CSS Chunking is a strategy used to improve the performance of your web application by splitting and re-ordering CSS files into chunks. This allows you to load only the CSS that is needed for a specific route, instead of loading all the application's CSS at once.

You can control how CSS files are chunked using the `experimental.cssChunking` option in your `next.config.js` file:

```tsx filename="next.config.ts" switcher
import type { NextConfig } from 'next'

const nextConfig = {
experimental: {
cssChunking: 'loose', // default
},
} satisfies NextConfig

export default nextConfig
```

```js filename="next.config.js" switcher
/** @type {import('next').NextConfig} */
const nextConfig = {
experimental: {
cssChunking: 'loose', // default
},
}

module.exports = nextConfig
```

## Options

- **`'loose'` (default)**: Next.js will try to merge CSS files whenever possible, determining explicit and implicit dependencies between files from import order to reduce the number of chunks and therefore the number of requests.
- **`'strict'`**: Next.js will load CSS files in the correct order they are imported into your files, which can lead to more chunks and requests.
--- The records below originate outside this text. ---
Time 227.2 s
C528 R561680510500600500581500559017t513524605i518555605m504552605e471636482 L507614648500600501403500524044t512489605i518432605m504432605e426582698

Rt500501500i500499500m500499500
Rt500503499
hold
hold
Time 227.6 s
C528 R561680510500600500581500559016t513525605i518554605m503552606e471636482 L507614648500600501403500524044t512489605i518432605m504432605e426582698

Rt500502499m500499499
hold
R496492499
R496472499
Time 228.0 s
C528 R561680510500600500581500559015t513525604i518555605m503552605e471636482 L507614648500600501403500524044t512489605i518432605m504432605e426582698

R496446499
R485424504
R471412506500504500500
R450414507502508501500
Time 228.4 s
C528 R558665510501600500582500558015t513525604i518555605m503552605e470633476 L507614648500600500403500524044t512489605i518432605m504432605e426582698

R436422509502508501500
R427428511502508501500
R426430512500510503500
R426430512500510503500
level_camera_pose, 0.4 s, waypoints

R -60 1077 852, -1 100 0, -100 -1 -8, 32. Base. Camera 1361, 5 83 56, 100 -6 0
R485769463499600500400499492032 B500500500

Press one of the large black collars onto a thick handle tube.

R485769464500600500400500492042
You may consider using `'strict'` if you run into unexpected CSS behavior. For example, if you import `a.css` and `b.css` in different files using a different `import` order (`a` before `b`, or `b` before `a`), `'loose'` will merge the files in any other and assume there are no dependencies between them. However, if `b.css` depends on `a.css`, you may want to use `'strict'` to prevent the files from being merged, and instead, load them in the order they are imported - which can result in more chunks and requests.

For most applications, we recommend `'loose'` as it leads to fewer requests and better performance.